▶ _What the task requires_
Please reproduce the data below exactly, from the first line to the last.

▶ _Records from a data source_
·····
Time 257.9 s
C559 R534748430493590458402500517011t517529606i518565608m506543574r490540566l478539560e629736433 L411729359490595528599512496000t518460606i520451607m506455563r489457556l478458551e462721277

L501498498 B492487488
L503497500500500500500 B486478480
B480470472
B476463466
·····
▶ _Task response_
Time 257.9 s
C559 R534748430493590458402500517011t517529606i518565608m506543574r490540566l478539560e629736433 L411729359490595528599512496000t518460606i520451607m506455563r489457556l478458551e462721277

L501498498 B492487488
L503497500500500500500 B486478480
B480470472
B476463466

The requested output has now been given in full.